Выбрать главу

Но попытаемся понять, в чем состоит это «сходство». Тынянов не дает на этот счет никаких разъяснений. Возникает ощущение, что он просто некритически воспроизводит общее мнение относительно фотографии, которое, впрочем, само по себе является важной частью ее эстетического потенциала.

Правильнее было бы сказать, что не сходство как таковое является внутренней установкой фотографии, а то, что между знаком и референтом в данном случае существует отношение прямой причинно-следственной связи. Фотография есть не изображение, а отражение предмета – в этом ее отличие от самой натуралистически-точной живописной картины или рисунка. Это означает, помимо прочего, что если рассматривать фотографию в рамках системы иконической репрезентации, то она не привносит в эту систему ничего принципиально нового: фотография остается картиной, и по отношению к ней справедливо все, что касается особенностей структурной организации картинных означающих. Однако в самом средоточии иконического изображения с его диалектикой сходства и различия в фотографии обнаруживается индексальное отражение – след, эманация самой реальности. Как заметил Ролан Барт, «фотография как бы постоянно носит свой референт с собой»92.

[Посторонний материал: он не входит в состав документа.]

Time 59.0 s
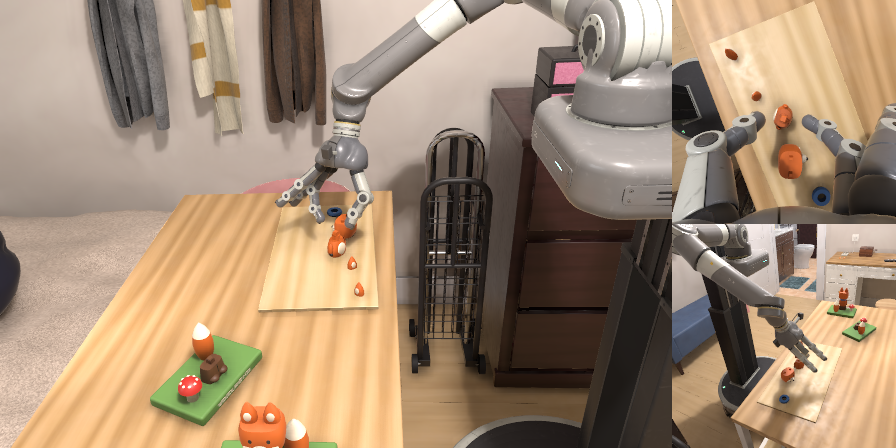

Строго говоря, живопись (и вообще «рукотворные» средства выражения) также двойственна по своей природе: наряду с иконическим означиванием в ней присутствует также индексальный уровень. Ведь любая картина несет информацию не только об изображенном предмете, но и о технике и процессе своего создания. Любая картина является следом активности художника. Нетрудно заметить, что на протяжении всей истории европейской живописи нового времени значение этого индексального уровня в целом возрастает. Если искусство эпохи Возрождения стремится свести значение чисто живописной текстуры к минимуму, сделать поверхность картины как можно более однородной и, если так можно выразиться, индексально неинформативной, то в эпоху барокко живописцы все чаще тематизируют именно этот уровень живописной репрезентации. Живопись Хальса или Веласкеса как бы обнажает технику создания картины. Еще в большей степени это верно по отношению к живописи импрессионистов. Наконец, абстрактная живопись, полностью исключающая из картины иконический уровень означивания, в некоторых своих версиях тяготеет к окончательному превращению в индексальный след технологического процесса. Так, Родченко в серии «Черное на черном» дифференцировал картинную плоскость, прибегая к различным технологиям обработки монохромного красочного слоя и тем самым создавая разницу фактур. Но это превращение неразрывно связано с отказом от изобразительности.

Действительно, индексальная функция живописной репрезентации, так сказать, противоположна ее иконической функции, так что речь может идти лишь о достижении некоторого баланса между ними (как в искусстве барокко). Ведь индексальное означивание в живописи – это означивание не объекта, а субъекта – активной, одушевленной силы, вступающей во взаимодействие с косной материей и преображающей ее. Материал искусства приобретает даже определенную содержательность и начинает выражать значения, не выводимые напрямую из сюжета (впоследствии Кандинский попытался выстроить на этом фундаменте целую теорию «духовного в искусстве»93).

Напротив, в фотографии индексально означивается прежде всего объект, предмет изображения: иконическая репрезентация получает индексальное подкрепление. Валоризация фотографии в искусстве 20-х годов напрямую связана с тем, что субъективный фактор, значение которого в европейской культуре нового времени неуклонно возрастало, начинает сменяться фактором объективным. Во всяком случае, именно на это направлены усилия авангарда. С его точки зрения, цель искусства – не самовыражение автора, а самовыражение медиума, художник же выступает в роли посредника, реализующего потенциальные возможности, заложенные в средствах его искусства. Описанные выше эксперименты Родченко прекрасно передают это стремление к обезличенно-объективному пониманию живописной техники. По остроумному замечанию Бориса Гройса: «Из пространства откровения духа картина превращается в пространство откровения материи»94. Между тем трудно найти более точное определение фотопроцесса: фотография и есть не что иное как «откровение материи». Частью этого откровения оказывается и своеобразная сублимация грубой материальности физических тел: благодаря субстанции света (в христианской традиции символизировавшей духовную энергию) невесомый и бесплотный образ, «гештальт» вещи отделяется от самой вещи. Можно казать, что фотография стала наглядной иллюстрацией нового, «расширенного» представления о материальном, выходящим за рамки традиционной оппозиции материи и духа.